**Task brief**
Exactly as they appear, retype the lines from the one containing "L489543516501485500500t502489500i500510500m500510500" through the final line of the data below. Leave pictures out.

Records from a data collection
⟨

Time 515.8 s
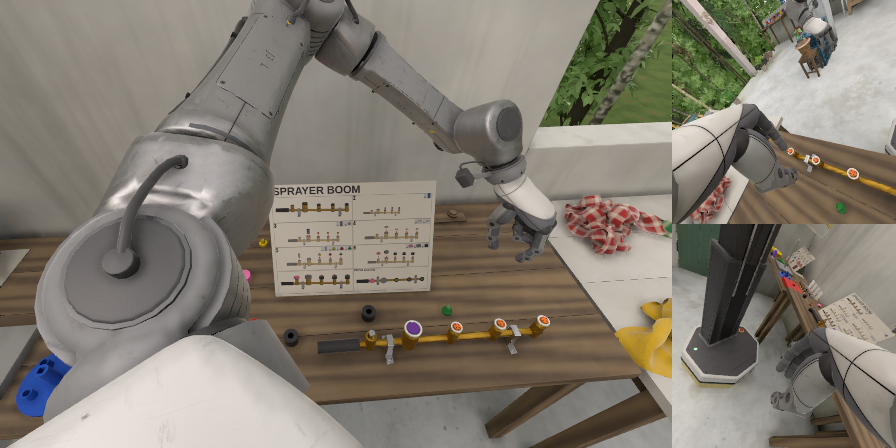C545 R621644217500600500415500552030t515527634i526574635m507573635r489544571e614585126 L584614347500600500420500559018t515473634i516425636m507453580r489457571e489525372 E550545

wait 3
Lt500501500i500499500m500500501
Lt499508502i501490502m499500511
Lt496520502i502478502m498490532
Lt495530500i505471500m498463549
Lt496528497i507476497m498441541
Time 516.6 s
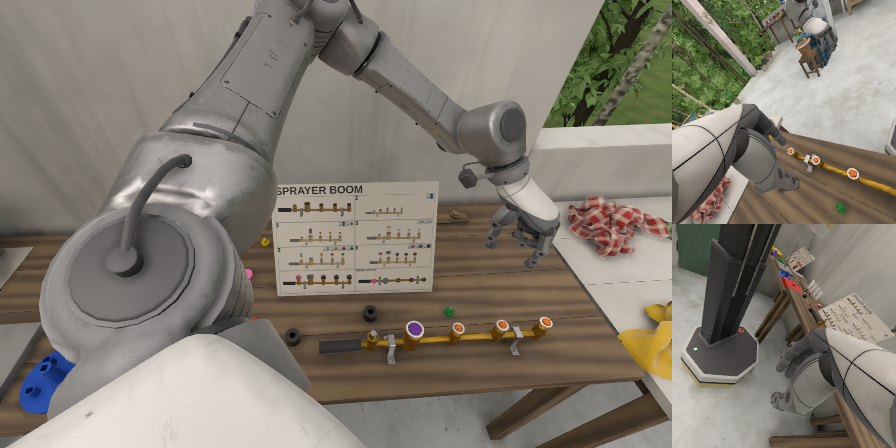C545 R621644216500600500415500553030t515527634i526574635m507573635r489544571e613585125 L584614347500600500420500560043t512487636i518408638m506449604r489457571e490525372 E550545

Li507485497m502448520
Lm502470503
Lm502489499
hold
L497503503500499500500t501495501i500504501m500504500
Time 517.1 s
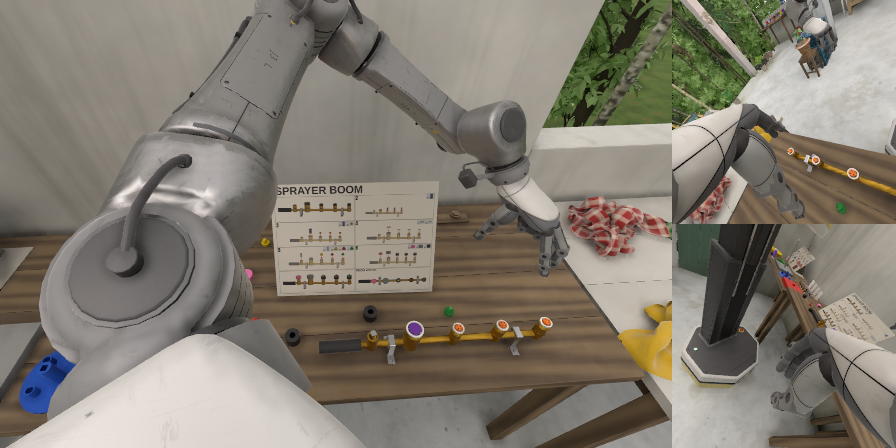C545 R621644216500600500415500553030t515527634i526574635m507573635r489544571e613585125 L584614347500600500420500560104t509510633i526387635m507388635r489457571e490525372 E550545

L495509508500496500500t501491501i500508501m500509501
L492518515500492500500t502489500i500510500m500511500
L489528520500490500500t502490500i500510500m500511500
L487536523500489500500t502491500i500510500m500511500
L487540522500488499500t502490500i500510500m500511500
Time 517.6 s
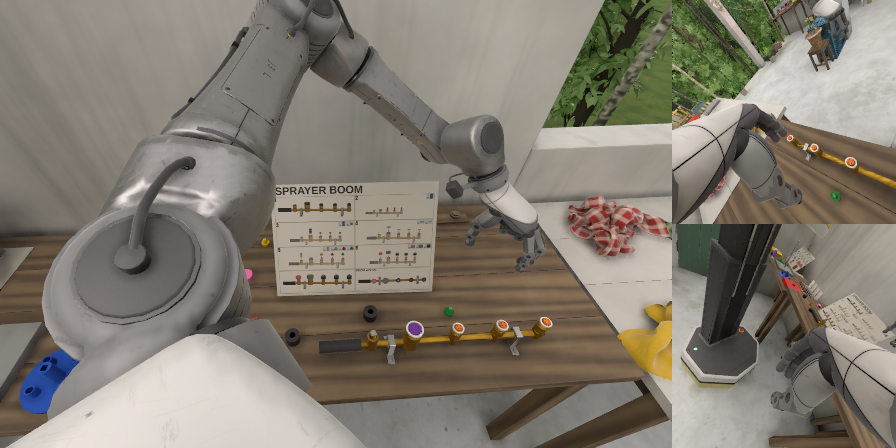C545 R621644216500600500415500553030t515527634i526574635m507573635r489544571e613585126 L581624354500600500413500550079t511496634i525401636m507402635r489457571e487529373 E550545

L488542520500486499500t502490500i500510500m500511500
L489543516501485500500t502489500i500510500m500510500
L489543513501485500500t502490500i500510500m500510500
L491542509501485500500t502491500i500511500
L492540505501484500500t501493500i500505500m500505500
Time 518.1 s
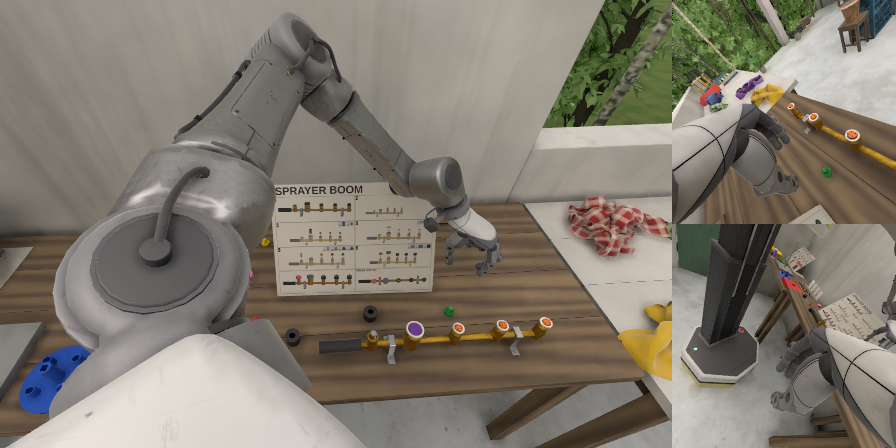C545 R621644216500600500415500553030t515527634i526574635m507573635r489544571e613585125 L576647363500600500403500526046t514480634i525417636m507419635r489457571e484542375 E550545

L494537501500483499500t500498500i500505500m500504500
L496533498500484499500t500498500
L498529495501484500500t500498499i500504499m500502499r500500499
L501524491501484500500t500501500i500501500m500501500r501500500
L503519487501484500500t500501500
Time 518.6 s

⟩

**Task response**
L489543516501485500500t502489500i500510500m500510500
L489543513501485500500t502490500i500510500m500510500
L491542509501485500500t502491500i500511500
L492540505501484500500t501493500i500505500m500505500
Time 518.1 s
C545 R621644216500600500415500553030t515527634i526574635m507573635r489544571e613585125 L576647363500600500403500526046t514480634i525417636m507419635r489457571e484542375 E550545

L494537501500483499500t500498500i500505500m500504500
L496533498500484499500t500498500
L498529495501484500500t500498499i500504499m500502499r500500499
L501524491501484500500t500501500i500501500m500501500r501500500
L503519487501484500500t500501500
Time 518.6 s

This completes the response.